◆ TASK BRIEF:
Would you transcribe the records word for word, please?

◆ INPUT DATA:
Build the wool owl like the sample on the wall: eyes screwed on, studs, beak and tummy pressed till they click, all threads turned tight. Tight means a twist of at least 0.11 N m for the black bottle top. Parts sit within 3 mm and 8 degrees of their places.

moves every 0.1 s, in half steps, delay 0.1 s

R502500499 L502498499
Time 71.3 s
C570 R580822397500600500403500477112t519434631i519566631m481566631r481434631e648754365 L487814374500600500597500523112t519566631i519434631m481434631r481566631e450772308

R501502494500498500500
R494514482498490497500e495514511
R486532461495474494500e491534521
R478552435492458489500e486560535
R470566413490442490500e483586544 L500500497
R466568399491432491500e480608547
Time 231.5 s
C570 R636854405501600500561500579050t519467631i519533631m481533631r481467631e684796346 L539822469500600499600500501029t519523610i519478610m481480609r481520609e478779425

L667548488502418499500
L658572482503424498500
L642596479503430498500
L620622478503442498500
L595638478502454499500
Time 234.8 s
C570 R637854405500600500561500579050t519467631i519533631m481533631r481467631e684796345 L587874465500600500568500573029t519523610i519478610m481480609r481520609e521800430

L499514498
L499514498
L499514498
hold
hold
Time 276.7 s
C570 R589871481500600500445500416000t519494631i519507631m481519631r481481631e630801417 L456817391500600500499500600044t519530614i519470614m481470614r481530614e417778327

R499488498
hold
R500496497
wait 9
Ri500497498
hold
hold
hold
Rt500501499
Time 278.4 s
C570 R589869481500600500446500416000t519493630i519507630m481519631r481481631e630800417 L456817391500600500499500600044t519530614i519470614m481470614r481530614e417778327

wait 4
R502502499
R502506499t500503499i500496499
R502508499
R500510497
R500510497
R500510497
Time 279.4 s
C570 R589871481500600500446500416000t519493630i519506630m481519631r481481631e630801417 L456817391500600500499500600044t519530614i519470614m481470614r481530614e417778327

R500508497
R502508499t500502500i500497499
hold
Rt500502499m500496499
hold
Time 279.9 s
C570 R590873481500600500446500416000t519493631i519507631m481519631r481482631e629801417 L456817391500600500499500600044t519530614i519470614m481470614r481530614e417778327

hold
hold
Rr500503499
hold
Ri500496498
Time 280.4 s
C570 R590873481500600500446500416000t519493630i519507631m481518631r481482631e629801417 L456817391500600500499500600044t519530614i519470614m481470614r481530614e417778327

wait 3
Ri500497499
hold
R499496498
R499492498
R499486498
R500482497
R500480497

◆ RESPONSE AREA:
Build the wool owl like the sample on the wall: eyes screwed on, studs, beak and tummy pressed till they click, all threads turned tight. Tight means a twist of at least 0.11 N m for the black bottle top. Parts sit within 3 mm and 8 degrees of their places.

moves every 0.1 s, in half steps, delay 0.1 s

R502500499 L502498499
Time 71.3 s
C570 R580822397500600500403500477112t519434631i519566631m481566631r481434631e648754365 L487814374500600500597500523112t519566631i519434631m481434631r481566631e450772308

R501502494500498500500
R494514482498490497500e495514511
R486532461495474494500e491534521
R478552435492458489500e486560535
R470566413490442490500e483586544 L500500497
R466568399491432491500e480608547
Time 231.5 s
C570 R636854405501600500561500579050t519467631i519533631m481533631r481467631e684796346 L539822469500600499600500501029t519523610i519478610m481480609r481520609e478779425

L667548488502418499500
L658572482503424498500
L642596479503430498500
L620622478503442498500
L595638478502454499500
Time 234.8 s
C570 R637854405500600500561500579050t519467631i519533631m481533631r481467631e684796345 L587874465500600500568500573029t519523610i519478610m481480609r481520609e521800430

L499514498
L499514498
L499514498
hold
hold
Time 276.7 s
C570 R589871481500600500445500416000t519494631i519507631m481519631r481481631e630801417 L456817391500600500499500600044t519530614i519470614m481470614r481530614e417778327

R499488498
hold
R500496497
wait 9
Ri500497498
hold
hold
hold
Rt500501499
Time 278.4 s
C570 R589869481500600500446500416000t519493630i519507630m481519631r481481631e630800417 L456817391500600500499500600044t519530614i519470614m481470614r481530614e417778327

wait 4
R502502499
R502506499t500503499i500496499
R502508499
R500510497
R500510497
R500510497
Time 279.4 s
C570 R589871481500600500446500416000t519493630i519506630m481519631r481481631e630801417 L456817391500600500499500600044t519530614i519470614m481470614r481530614e417778327

R500508497
R502508499t500502500i500497499
hold
Rt500502499m500496499
hold
Time 279.9 s
C570 R590873481500600500446500416000t519493631i519507631m481519631r481482631e629801417 L456817391500600500499500600044t519530614i519470614m481470614r481530614e417778327

hold
hold
Rr500503499
hold
Ri500496498
Time 280.4 s
C570 R590873481500600500446500416000t519493630i519507631m481518631r481482631e629801417 L456817391500600500499500600044t519530614i519470614m481470614r481530614e417778327

wait 3
Ri500497499
hold
R499496498
R499492498
R499486498
R500482497
R500480497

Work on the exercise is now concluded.